「明日は雪らしいよ!」
「本当に降るの?こんなに暑いのにね。」
雪予報の前日に気温20度を超えた大田区。
私は長袖を肘の上までまくり上げ、知り合いとこんな連絡を取り合っていた。
なんとなく実感が持てないままその夜 布団にもぐったが、翌朝天気予報は的中。
半袖に着替えようか悩んでいた昨日の自分が信じられないほど部屋の中は寒く、窓の外は雪が舞っていた。
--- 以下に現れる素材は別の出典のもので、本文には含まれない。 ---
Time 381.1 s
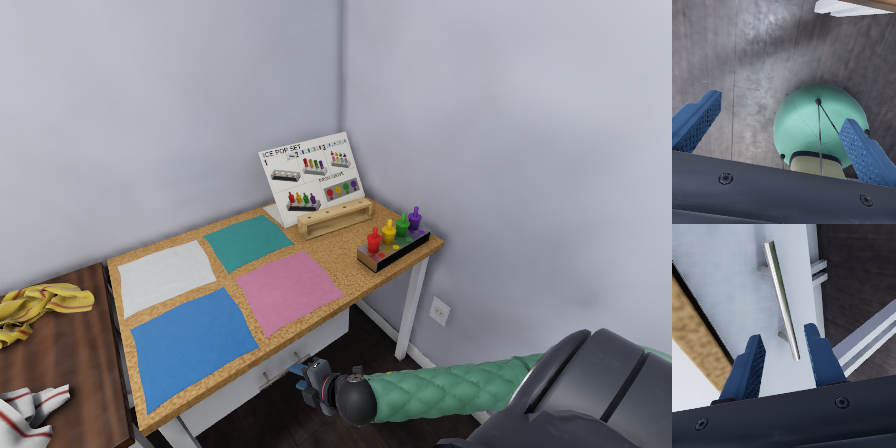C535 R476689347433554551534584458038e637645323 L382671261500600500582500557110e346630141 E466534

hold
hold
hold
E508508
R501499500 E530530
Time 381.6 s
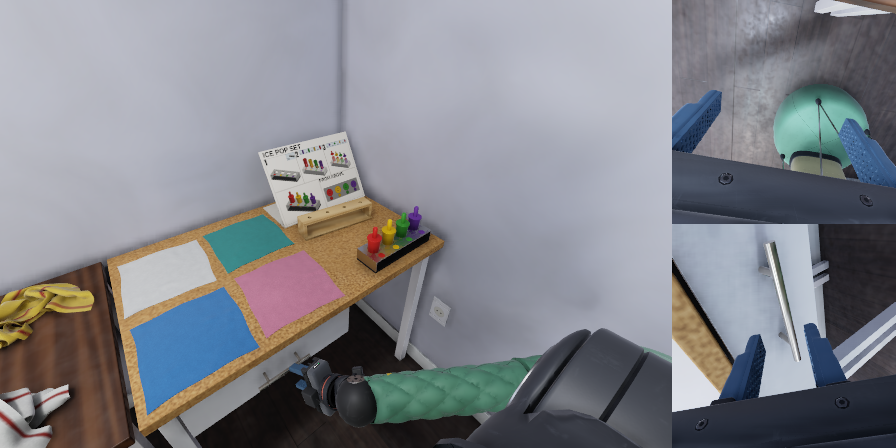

この時期では珍しいこの景色を家の窓から眺めた方も多いのではないだろうか。
都内で不要不急の外出を控えるよう要請が出た初めての日曜日。
荒れた天気も重なって街は閑散としていたが、桜は満開の季節。
桜吹雪ではなく本当の吹雪が桜を包むように舞っていた。
桜の花びらに雪が被る今回のような現象を「雪見桜」「花見雪」と呼ぶそうだ。
傘には雪とともに花びらも積り、風情を感じられる。
昼頃には車や芝生にも積り始めた。
春を迎えてから降る、その時期最後の雪のこと終雪(しゅうせつ)という。
いわゆる『初雪』の反対の意味だが、観測史上最遅の終雪はいつなのか気になって調べたところ、1969年(昭和44年)に降った4月17日の雪が都心での過去最遅の終雪ということだ。
3月末の雪予報にも驚いたが、更に上を行く記録があったことにも驚いた。
春の温かさは恋しくも、まだまだ外へ出ることができないもどかしさが続きそうな今日この頃。
来年の今頃は日差しの下で気持ちよく花見ができるようにと願わずにはいられない。